Kolkata, Dec 10 (PTI) The spiralling prices of onions have partially affected restaurant business in the city, with owners apprehensive that customers might skip eating out during Christmas and New Year festivities, if they hike the rate of food items. With the kitchen staple still hovering between Rs 150 and Rs 170 a kilo, several restaurants are feeling the pinch, some of them even mulling to pass on the burden to customers if the situation does not stabilise. Shiladitya Chaudhary, who co-owns four leading joints in the city, said on Tuesday that his restaurant, ''Oudh 1590'', continued to serve complimentary onion salads with starters. "Surely, we cannot increase the prices of items as this will hit the consumers hard. We are hopeful that the situation will stabilise within a month," he told PTI.
The restaurateur said signature items like ''Chicken Irani'', ''Gosht Rogan Josh'', ''Vegetable Stroganoff'' and ''Lamb Ghoulash, need onion in adequate quantities."While we cannot compromise on the taste and the recipe, it has become difficult for us to procure adequate amount of onions," he stated. At Macazzo, a retro-themed cafe serving an array of contemporary and fusion dishes, co-owner Bitan Mukherjee said he would "wait and watch" for a while, before increasing the rate of items. "The skyrocketing prices of onions are affecting our profit margin. I will have to explain the situation to the customers, if need be," he added. Echoing him, Debaditya Chaudhury, owner of well-known Chinese fine dine Chowman, said onion is one vegetable that does not have a substitute. "The prices of food items have not yet been changed as of now as it could lead to a poor footfall during Christmas and New Year. If this situation persists, we may have to tweak the menu," he explained.

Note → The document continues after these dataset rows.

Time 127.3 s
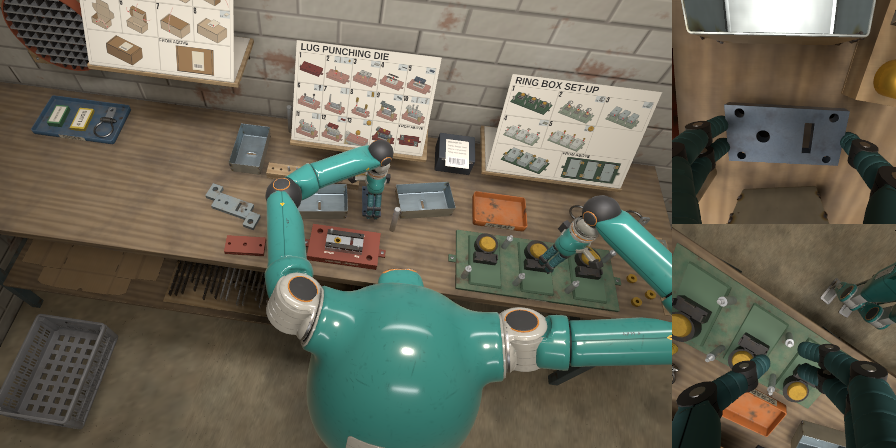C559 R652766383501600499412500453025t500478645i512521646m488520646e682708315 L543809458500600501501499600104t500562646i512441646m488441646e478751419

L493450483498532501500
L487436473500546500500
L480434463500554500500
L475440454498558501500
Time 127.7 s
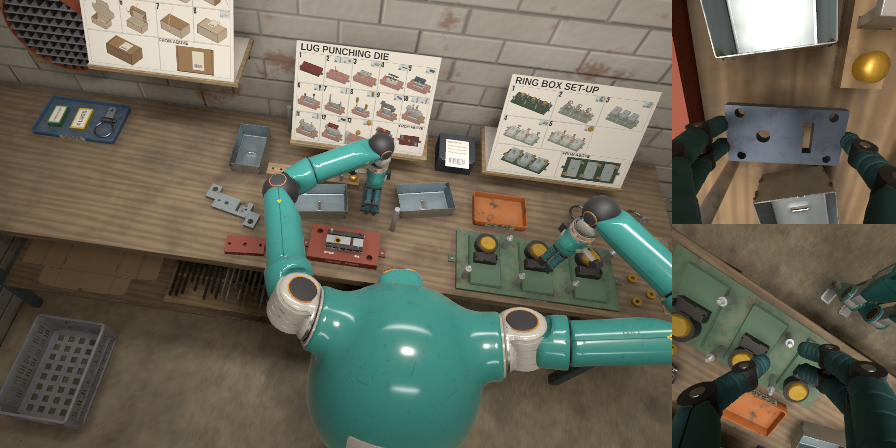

Secretary of Hotel and Restaurant Association of Eastern India, Sudesh Poddar, contended that he would soon sit for a meeting with the members to take stock of the situation. Onion prices have been on the rise for the last one month due to supply disruption from flood-affected states such as Maharashtra. Among others, household kitchens and streetside food stalls are reeling under its effect. Promod Jha, a ''jhalmuri'' seller in central Kolkata, said he was forced to replace onions with generous amount of chillies and black pepper. "I used to buy 4-5 kg of onion every day. Now, I can't afford... Hopefully, my customers will understand my situation," he added.